Figure 6. Measuring LDH release into the serum free media when cells are exposed to wires for 1hr.

(A): The MCF-7 results at varying concentrations after 1hr, seeded at 27,000 cells/ well, N>3. (B): The L929 results at varying concentrations after 1hr, seeded at 10,000 cells/ well, N>3. Data analysis was performed using one way Anova and Student-Newman-Keuls post hoc test to determine the level of significance between treatments and control, results were considered to be significant with P<0.05. The results for the L929 cells above (B) indicate a significant decrease in the LDH release into the media in which 4 µM displays a mean of 97.68±0.5237 N = 12 **P≤0.01 and 7 µM displays a mean of 94.83±0.3497 N = 12 *P≤0.5.

Figure 7. Using live cell impedance based platforms to monitor cell behaviour.

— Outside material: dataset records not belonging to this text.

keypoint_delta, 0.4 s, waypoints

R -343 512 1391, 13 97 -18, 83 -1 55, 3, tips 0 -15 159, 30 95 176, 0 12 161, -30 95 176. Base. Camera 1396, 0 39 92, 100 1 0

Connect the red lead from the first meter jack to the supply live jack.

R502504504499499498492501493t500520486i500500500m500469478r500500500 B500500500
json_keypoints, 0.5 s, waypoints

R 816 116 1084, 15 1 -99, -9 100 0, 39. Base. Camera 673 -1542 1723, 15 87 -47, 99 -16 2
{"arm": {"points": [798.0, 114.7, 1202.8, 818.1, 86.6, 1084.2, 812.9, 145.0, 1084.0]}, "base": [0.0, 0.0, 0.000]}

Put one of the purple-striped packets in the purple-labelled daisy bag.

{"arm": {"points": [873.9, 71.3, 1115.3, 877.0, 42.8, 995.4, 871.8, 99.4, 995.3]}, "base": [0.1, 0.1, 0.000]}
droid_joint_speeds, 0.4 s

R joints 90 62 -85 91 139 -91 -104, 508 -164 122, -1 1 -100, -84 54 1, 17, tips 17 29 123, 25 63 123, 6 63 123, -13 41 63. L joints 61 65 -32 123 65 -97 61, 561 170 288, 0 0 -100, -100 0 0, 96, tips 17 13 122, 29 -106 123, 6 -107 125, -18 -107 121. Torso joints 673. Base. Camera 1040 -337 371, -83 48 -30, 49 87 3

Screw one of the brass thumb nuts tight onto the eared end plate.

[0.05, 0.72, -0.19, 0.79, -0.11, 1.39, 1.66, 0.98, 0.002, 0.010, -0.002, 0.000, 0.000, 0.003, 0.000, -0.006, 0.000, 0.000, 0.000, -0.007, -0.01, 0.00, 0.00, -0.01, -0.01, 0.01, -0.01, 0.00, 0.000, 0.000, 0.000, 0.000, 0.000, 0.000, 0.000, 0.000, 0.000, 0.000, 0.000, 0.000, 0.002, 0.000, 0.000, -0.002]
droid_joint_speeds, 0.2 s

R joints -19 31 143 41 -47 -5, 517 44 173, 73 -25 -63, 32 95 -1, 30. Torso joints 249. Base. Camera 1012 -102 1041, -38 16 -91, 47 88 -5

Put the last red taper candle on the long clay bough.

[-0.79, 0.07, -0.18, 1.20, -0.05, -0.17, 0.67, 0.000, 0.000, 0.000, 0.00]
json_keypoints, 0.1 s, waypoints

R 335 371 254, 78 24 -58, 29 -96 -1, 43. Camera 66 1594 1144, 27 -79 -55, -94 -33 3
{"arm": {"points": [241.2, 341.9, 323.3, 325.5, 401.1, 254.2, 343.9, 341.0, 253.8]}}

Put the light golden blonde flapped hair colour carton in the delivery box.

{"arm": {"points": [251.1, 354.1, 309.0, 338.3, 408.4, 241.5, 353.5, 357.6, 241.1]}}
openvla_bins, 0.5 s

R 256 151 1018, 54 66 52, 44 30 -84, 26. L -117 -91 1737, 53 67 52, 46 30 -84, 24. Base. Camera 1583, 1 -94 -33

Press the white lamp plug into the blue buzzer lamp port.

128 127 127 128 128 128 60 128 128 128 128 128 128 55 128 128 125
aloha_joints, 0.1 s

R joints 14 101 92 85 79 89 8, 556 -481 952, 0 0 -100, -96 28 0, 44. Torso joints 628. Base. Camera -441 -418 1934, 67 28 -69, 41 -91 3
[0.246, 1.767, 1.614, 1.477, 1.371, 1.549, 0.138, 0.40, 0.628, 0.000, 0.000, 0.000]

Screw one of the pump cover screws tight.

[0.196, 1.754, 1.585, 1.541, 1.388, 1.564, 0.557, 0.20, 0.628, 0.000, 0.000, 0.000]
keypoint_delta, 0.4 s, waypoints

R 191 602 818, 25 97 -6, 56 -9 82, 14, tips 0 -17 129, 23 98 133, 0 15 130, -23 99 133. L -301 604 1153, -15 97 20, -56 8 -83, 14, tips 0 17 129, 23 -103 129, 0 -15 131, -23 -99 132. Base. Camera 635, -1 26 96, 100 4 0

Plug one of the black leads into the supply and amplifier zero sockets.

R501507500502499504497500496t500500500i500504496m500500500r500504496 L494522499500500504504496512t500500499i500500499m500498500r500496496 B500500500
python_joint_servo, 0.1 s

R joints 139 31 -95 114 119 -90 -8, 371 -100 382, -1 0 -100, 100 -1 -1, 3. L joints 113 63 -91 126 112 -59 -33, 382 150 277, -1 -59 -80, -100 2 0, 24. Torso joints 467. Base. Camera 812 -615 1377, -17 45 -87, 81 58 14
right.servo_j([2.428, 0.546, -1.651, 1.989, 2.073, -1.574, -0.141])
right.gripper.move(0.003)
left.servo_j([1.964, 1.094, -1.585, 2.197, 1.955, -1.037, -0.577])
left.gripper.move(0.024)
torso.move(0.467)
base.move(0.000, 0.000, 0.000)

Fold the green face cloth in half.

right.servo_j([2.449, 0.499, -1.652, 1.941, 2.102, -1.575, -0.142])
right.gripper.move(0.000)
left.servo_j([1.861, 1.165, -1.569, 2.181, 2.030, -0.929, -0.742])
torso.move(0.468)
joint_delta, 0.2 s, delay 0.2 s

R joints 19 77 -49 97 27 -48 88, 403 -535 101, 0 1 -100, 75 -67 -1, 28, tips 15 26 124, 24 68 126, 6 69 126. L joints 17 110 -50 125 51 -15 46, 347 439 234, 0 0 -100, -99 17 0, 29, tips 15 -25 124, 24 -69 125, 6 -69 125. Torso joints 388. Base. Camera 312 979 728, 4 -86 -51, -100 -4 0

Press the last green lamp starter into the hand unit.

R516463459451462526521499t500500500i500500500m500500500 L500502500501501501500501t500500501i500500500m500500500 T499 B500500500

xCELLigence (ACEA) platforms were used to monitor cells cultured under the same conditions as those performed in the MTT, WST and LDH assays. All experiments were carried out using E-plates following the ACEA manual protocol where N = 3. (A) Shows MCF-7 cells seeded at 27,000 cells, with and without the presence of WDW (with appropriate controls and blanks). The data indicates that there is an increase in the cell index number a measure of increased impedance across the surface of the plate. (C) Shows L929 seeded at 10,000 cells with and without the presence of WDW (with appropriate controls and blanks). The data indicates that there is an increase in the cell index number a measure of increased impedance across the surface of the plate. (B), (D). MCF-7 cells and L929 cells grown on separate E plates together with increasing concentrations of WDW's to show how the Germanium nanowires themselves have no effect on the impedance as measured by the electrodes.